The current study was designed to determine whether early, lifetime or recent alcohol consumption was associated with breast cancer risk, and whether the risk varied by type of drink. The study included 1,728 newly-diagnosed breast cancer patients and 435 controls 20 to 49 years of age. Intake of alcoholic during the 5-year period before breast cancer diagnosis was found to be associated with increased risk of breast cancer. Consuming at least two alcoholic drinks per day during this 5-year period was associated with an 82% increase in breast cancer risk compared to those who had never been drinkers (OR = 1.82, 95% CI = 1.01–3.28). No increase in risk was found for alcohol intake at ages 15 to 20 years or for lifetime alcohol intake.
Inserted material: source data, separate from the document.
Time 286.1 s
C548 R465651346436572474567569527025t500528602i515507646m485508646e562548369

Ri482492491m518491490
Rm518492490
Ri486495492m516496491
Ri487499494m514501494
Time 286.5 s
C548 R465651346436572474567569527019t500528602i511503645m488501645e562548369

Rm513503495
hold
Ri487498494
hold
Risk also did not vary by type of alcoholic drink consumed. The authors conclude that recent alcohol consumption may be associated with increased breast cancer risk in young women.
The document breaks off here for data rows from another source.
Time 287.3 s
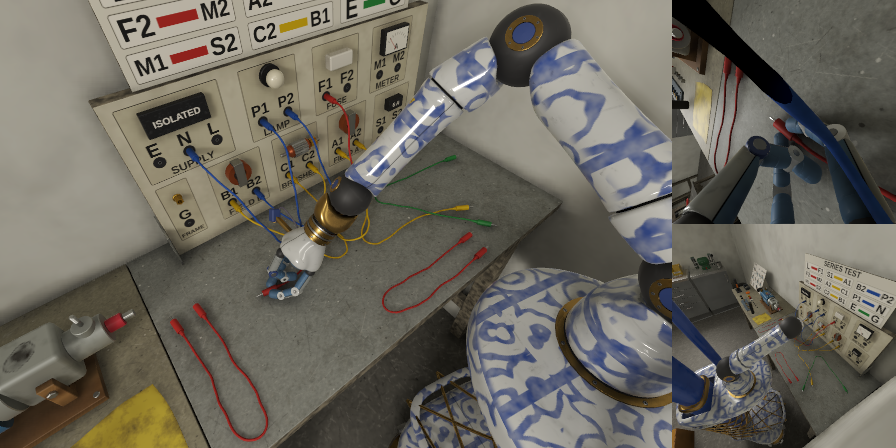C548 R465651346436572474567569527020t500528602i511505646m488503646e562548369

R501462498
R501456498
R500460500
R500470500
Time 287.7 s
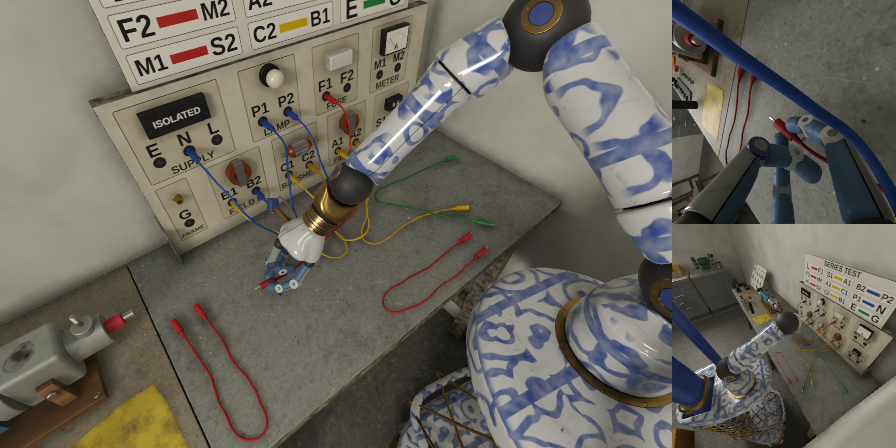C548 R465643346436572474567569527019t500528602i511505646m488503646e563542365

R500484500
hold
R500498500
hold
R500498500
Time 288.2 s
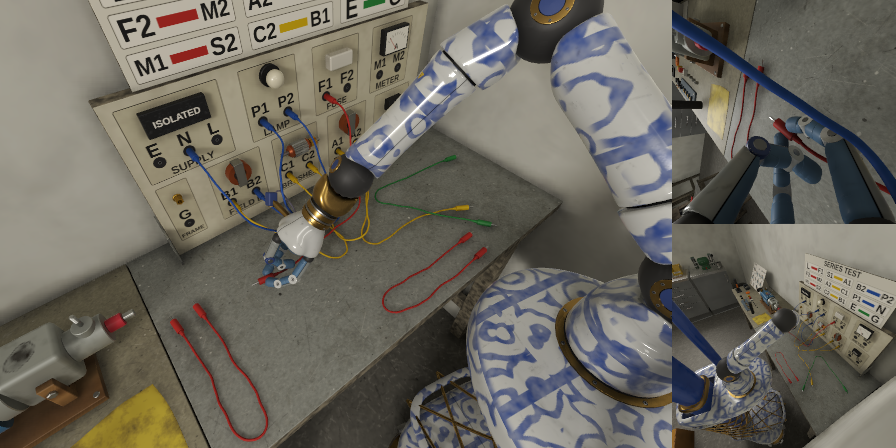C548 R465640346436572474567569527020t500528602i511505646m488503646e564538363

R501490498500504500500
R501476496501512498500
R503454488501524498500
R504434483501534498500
The current study was designed to determine whether the risk of breast cancer associated with hormone replacement therapy use is increased by alcohol consumption. Both alcohol and postmenopausal hormone use are well-established risk factors for breast cancer. The study included 5,035 postmenopausal women in the Copenhagen City Heart Study. The women were questioned regarding their alcohol intake and hormone use at baseline during 1981 to 1983. They were followed until 2002 in the Danish cancer registry, with lower than one percent loss to follow-up. During the follow-up period, 267 women developed invasive breast cancer. Alcohol consumption was found to be associated with a small increase in risk of breast cancer (hazard ratio = 1.11 per drink/day, 95% CI: 0.99-1.25). Women who used hormone replacement also were found to have an enhanced risk of breast cancer (HR = 2.00, 95% CI: 1.52-2.61) compared to those who did not use hormones. The study found a strong interaction between these two factors - those who consumed more than two drinks per day and also took hormones had a risk of 4.74 (95% CI: 2.61-8.59) for breast cancer compared to those who neither drank nor took hormones. Alcohol was not found to be associated with breast cancer among women who did not use hormones (HR = 0.98 per drink/day, 95% CI: 0.82-1.78).
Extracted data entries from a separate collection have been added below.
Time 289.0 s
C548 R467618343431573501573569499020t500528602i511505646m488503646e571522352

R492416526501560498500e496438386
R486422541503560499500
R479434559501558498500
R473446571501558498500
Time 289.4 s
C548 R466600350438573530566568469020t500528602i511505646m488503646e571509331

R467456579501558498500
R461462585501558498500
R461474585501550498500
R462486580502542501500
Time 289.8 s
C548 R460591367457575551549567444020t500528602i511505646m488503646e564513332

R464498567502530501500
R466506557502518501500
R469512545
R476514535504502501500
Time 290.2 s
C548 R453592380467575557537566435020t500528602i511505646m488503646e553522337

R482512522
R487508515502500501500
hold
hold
The current case-control study was designed to examine the relationship between alcohol consumption and the risk of the most hormonally-responsive breast cancer types (i.e., lobular or hormone receptor positive breast cancers). The study included 975 women 65 to 79 years of age diagnosed with invasive breast cancer during 1997–1999 in Washington State, as well as 1,007 controls. Ever-use of alcohol over the past 20 years was found to be associated with a 1.3-fold [95% confidence interval (CI), 1.0–1.5] increased risk of breast cancer, although this increase was mostly accounted for by women who drank at least 30.0 g per day of alcohol [OR, 1.7; CI: 1.1–2.6]. Ever-use of alcohol also was found to be associated with a 1.8-fold (CI: 1.3–2.5) increased risk of lobular cancer compared to a 1.2-fold (CI: 0.9–1.4) increased risk of ductal cancer. Ever-users of alcohol had an increase in risk of ER+/PR+ tumors (OR, 1.3; CI: 1.1–1.7), but no impact was observed for their risks of ER-/PR- or ER+/PR- breast cancer. The authors conclude that alcohol use appears to be more strongly associated with lobular and hormone receptor-positive cancers than it is with other types of breast cancer.